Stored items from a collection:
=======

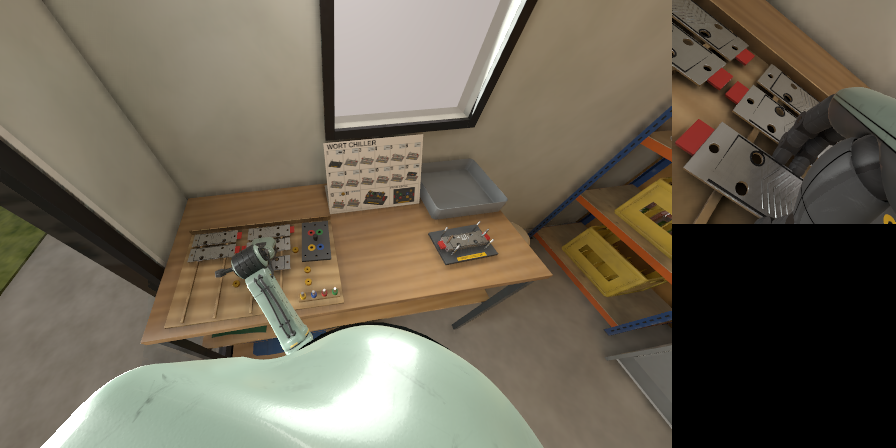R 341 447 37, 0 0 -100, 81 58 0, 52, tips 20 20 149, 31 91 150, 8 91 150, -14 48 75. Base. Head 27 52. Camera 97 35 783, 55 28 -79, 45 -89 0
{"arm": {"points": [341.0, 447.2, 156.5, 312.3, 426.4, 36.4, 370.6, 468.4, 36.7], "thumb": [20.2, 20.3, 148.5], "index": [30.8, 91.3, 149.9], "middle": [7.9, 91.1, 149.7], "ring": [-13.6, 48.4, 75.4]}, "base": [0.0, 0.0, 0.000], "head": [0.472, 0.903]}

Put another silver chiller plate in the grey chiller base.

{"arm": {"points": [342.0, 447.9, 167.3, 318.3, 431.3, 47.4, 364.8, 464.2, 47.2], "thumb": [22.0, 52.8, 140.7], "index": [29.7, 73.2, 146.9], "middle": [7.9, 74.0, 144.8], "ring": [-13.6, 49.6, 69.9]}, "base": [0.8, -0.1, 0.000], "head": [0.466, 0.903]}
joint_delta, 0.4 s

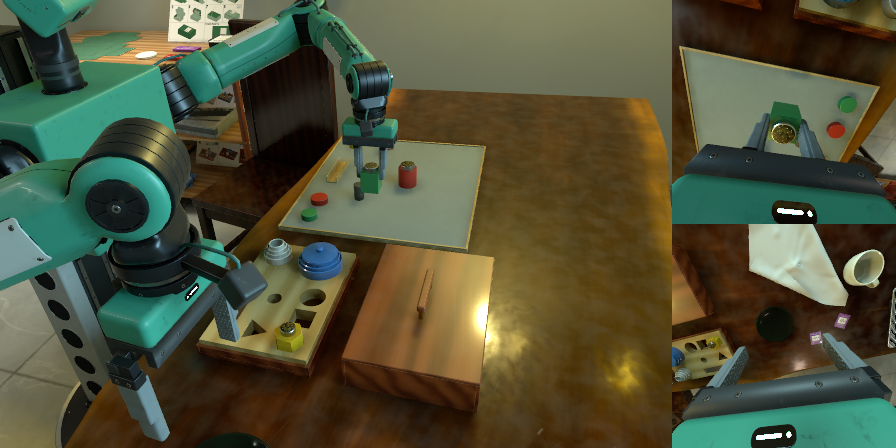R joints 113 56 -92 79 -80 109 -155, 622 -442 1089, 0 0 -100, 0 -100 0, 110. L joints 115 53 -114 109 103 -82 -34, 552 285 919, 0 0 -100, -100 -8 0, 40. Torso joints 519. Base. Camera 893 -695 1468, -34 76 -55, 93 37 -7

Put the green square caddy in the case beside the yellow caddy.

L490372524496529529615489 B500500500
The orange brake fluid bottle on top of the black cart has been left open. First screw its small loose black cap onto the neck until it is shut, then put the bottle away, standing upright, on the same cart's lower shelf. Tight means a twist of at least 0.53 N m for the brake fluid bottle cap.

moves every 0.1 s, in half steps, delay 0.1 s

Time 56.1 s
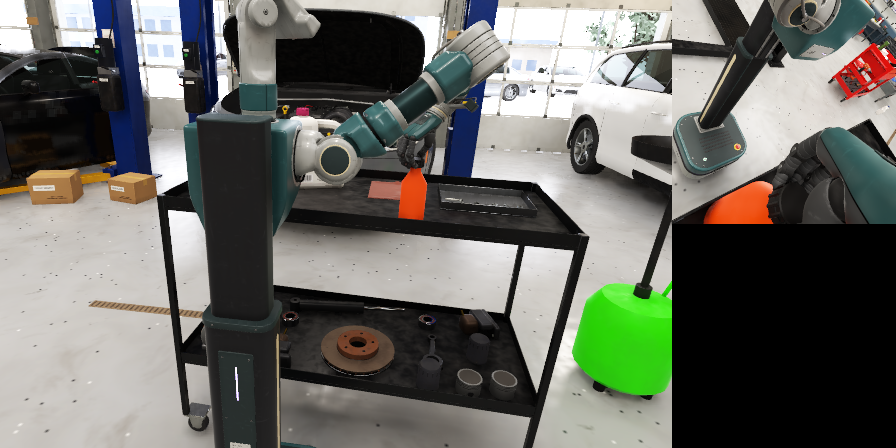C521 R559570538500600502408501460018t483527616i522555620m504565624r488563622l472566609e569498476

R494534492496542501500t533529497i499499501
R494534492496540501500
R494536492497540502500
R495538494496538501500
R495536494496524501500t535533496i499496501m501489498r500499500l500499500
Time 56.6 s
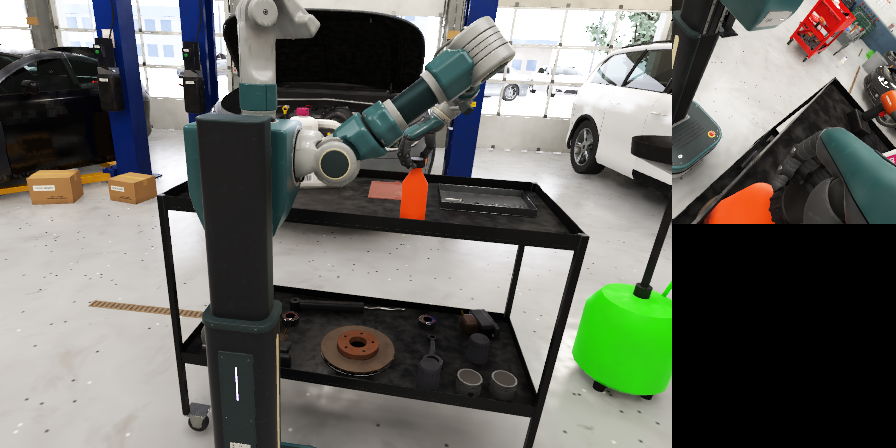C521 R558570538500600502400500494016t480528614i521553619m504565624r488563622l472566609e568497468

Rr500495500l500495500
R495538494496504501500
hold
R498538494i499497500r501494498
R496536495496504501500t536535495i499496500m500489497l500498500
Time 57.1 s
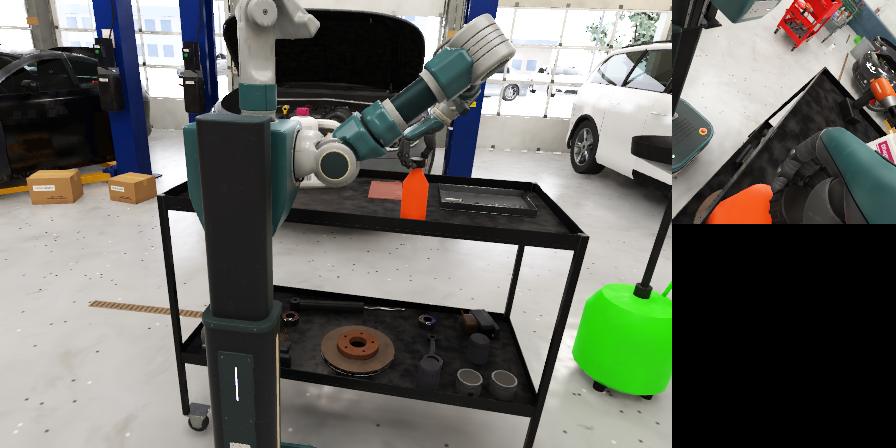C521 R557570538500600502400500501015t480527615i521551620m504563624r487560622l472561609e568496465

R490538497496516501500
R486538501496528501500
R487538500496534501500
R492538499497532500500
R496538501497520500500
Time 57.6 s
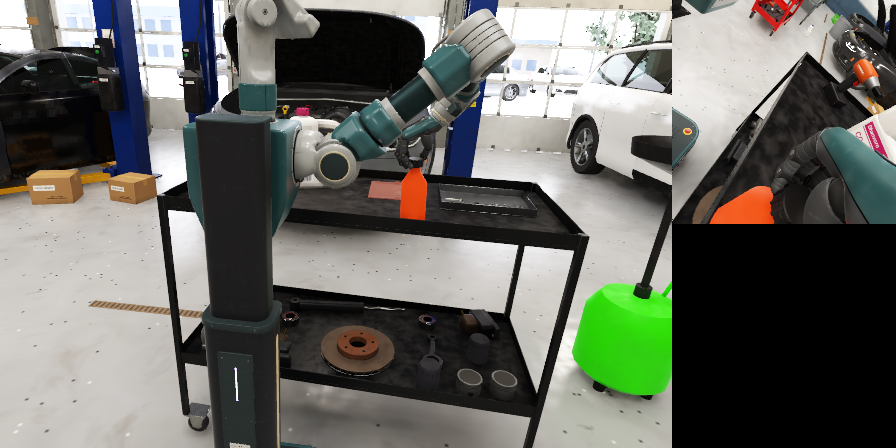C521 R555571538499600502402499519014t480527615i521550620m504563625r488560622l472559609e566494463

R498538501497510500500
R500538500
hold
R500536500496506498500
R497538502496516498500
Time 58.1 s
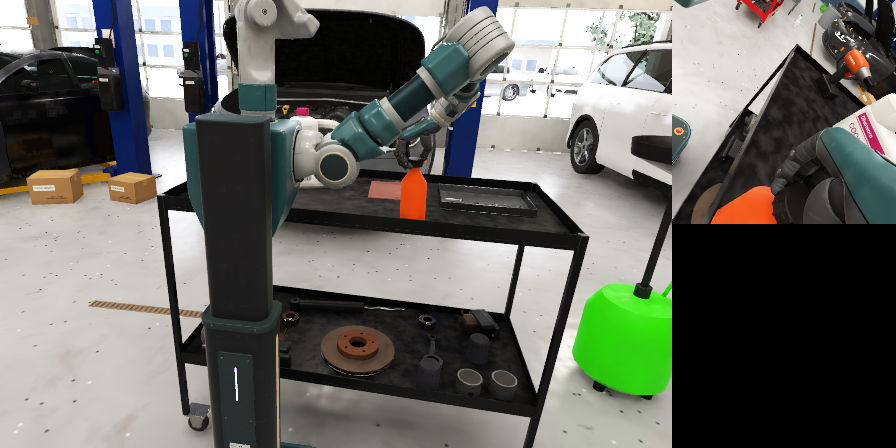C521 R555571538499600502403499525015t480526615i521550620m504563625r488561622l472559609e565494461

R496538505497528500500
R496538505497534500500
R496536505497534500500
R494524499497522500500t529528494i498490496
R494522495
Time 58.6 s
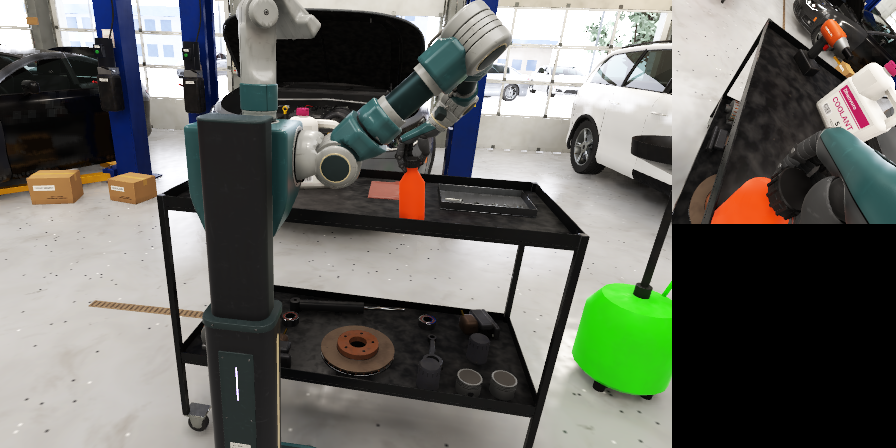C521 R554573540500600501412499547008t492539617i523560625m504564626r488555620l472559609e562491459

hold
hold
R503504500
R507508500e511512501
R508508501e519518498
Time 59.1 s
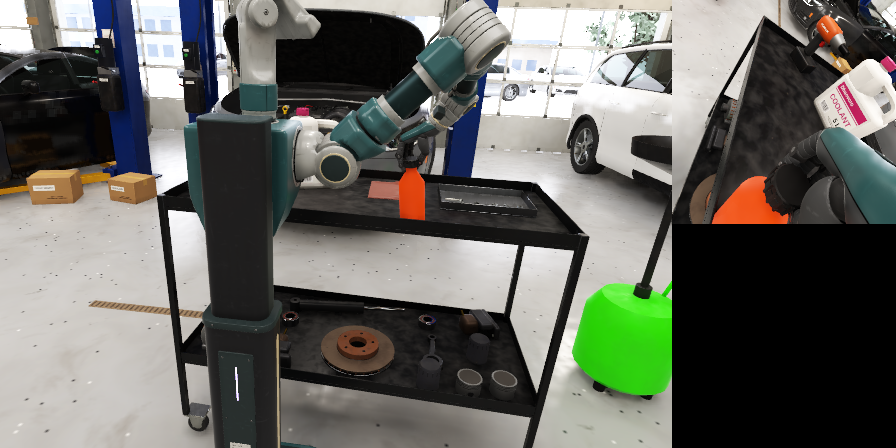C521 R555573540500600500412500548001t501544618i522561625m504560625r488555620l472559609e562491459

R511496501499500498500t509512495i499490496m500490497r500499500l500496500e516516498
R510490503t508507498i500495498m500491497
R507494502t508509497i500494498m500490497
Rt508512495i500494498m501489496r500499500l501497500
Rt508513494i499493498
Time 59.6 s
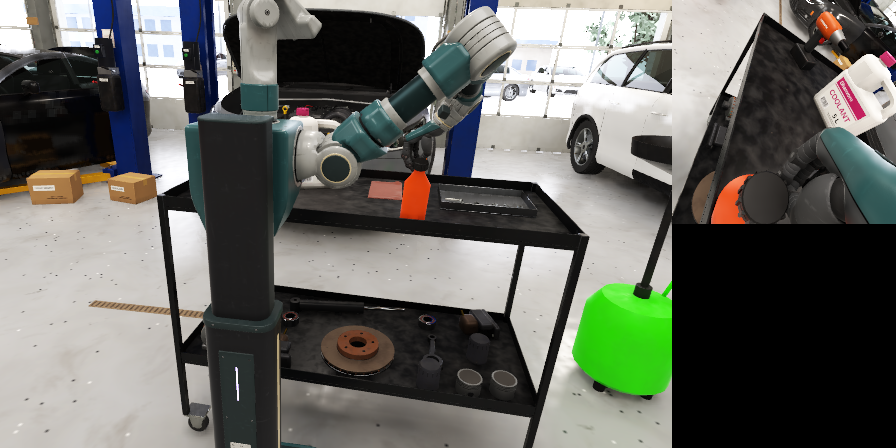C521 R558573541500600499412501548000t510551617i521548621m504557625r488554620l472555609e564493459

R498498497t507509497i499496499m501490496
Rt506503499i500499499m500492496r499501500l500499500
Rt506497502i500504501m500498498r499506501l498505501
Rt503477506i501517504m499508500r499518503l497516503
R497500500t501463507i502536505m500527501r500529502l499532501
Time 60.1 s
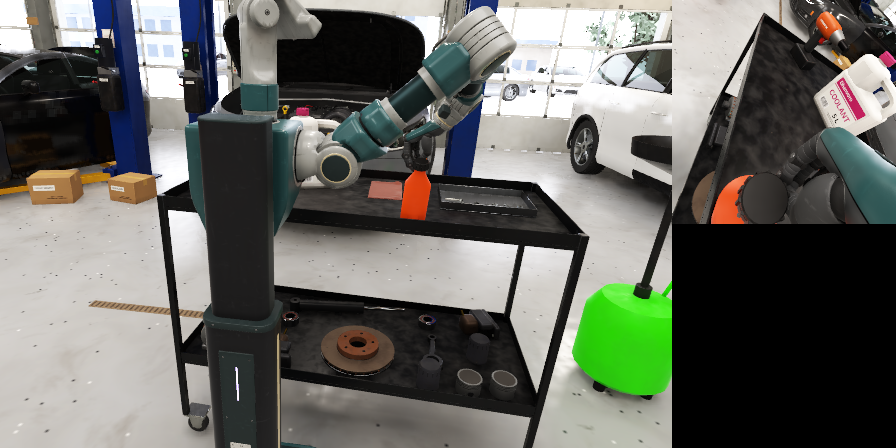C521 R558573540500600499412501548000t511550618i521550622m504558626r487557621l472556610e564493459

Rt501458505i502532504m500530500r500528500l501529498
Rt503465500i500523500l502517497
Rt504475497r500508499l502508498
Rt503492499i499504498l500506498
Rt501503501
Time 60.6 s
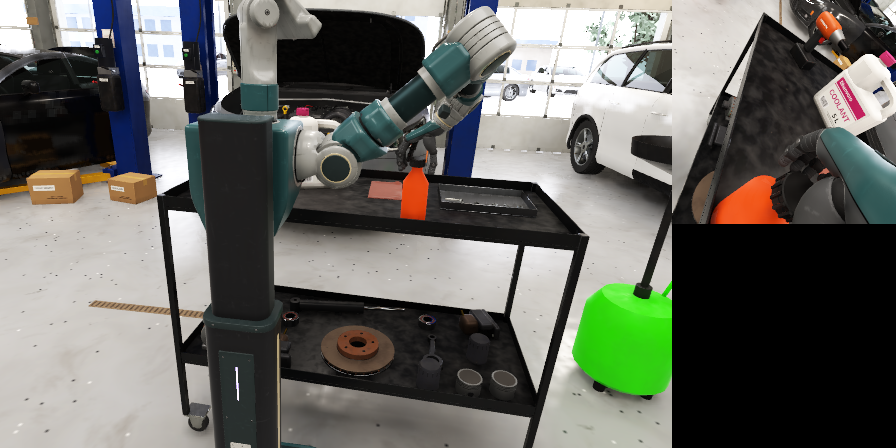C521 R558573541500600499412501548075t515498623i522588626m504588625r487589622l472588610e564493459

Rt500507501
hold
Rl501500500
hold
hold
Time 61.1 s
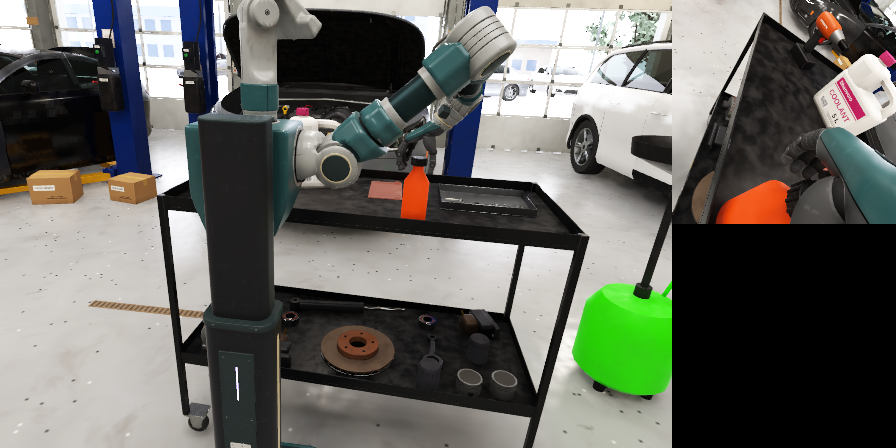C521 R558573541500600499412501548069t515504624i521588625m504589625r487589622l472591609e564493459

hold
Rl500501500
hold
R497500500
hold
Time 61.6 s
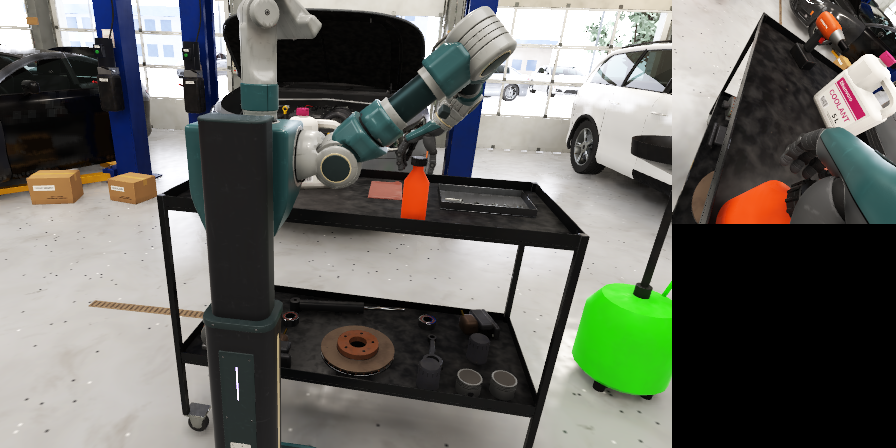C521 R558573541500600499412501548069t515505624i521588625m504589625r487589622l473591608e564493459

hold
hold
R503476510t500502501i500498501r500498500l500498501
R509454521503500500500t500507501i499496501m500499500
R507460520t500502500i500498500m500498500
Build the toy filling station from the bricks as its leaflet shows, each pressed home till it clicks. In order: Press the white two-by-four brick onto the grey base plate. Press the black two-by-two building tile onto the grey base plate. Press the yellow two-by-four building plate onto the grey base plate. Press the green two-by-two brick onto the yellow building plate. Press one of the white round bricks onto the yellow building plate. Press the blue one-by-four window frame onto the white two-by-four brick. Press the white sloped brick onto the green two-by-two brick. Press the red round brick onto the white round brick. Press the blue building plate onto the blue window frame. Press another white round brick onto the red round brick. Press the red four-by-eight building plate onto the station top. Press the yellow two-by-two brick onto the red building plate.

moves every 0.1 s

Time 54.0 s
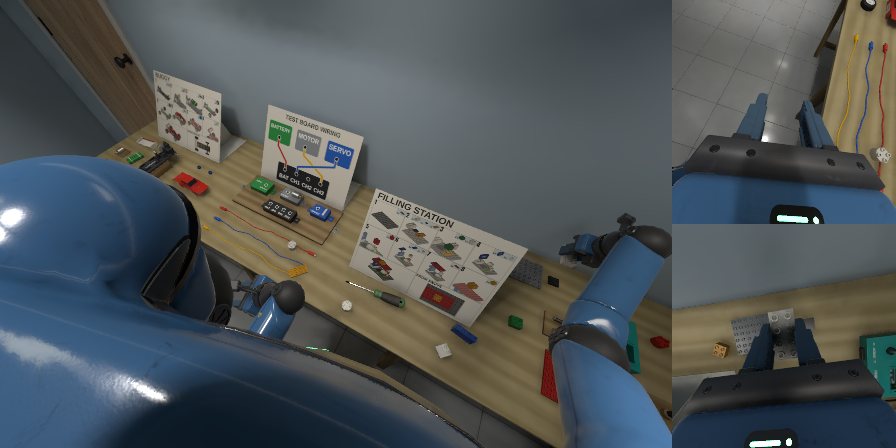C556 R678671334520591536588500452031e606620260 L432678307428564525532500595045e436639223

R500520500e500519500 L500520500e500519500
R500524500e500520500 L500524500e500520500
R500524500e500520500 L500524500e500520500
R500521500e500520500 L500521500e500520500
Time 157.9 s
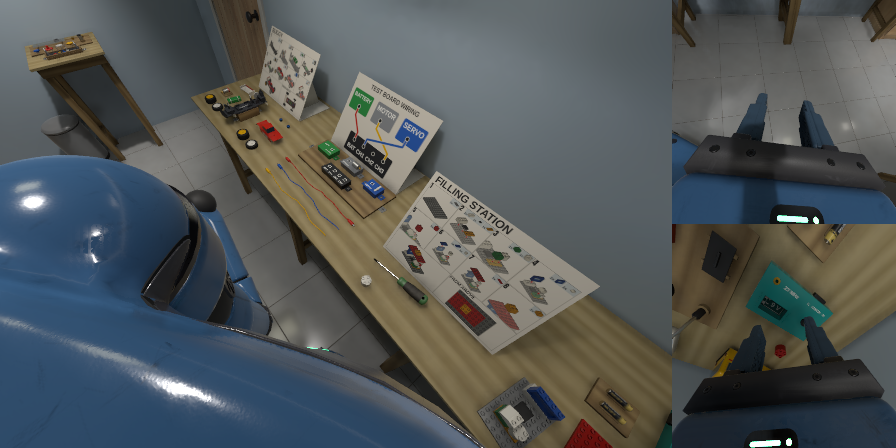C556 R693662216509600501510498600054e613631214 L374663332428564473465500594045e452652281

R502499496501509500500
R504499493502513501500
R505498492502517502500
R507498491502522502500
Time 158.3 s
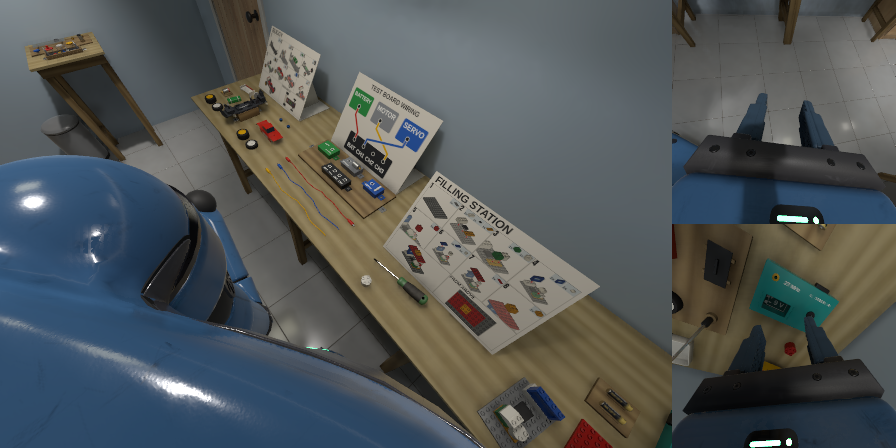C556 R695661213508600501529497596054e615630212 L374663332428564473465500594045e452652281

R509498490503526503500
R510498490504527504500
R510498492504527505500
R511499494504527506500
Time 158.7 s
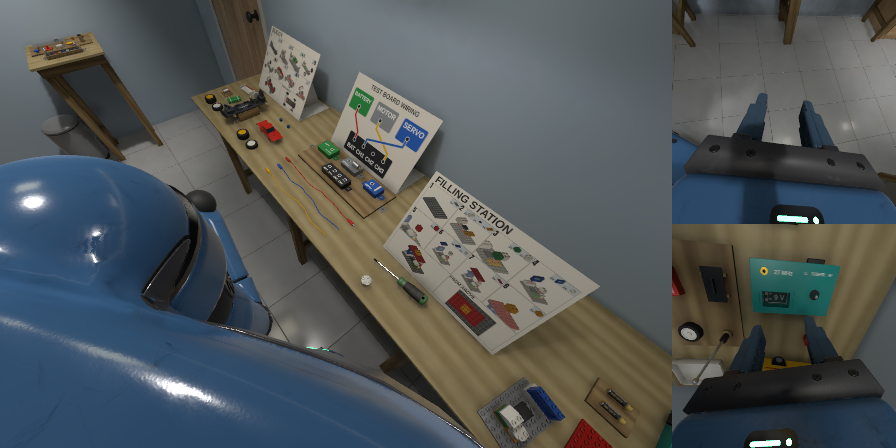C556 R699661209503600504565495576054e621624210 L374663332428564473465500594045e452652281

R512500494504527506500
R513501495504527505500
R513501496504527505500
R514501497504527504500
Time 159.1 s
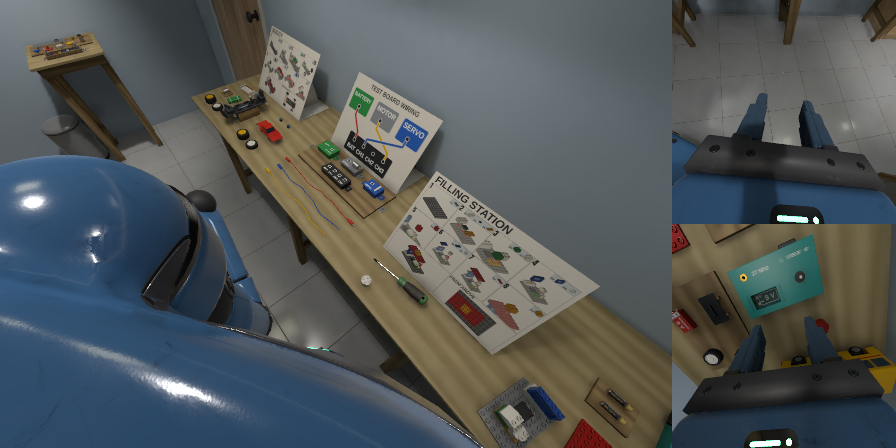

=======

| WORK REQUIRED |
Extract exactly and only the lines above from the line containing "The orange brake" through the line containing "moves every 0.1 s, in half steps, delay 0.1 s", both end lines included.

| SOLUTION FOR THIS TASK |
The orange brake fluid bottle on top of the black cart has been left open. First screw its small loose black cap onto the neck until it is shut, then put the bottle away, standing upright, on the same cart's lower shelf. Tight means a twist of at least 0.53 N m for the brake fluid bottle cap.

moves every 0.1 s, in half steps, delay 0.1 s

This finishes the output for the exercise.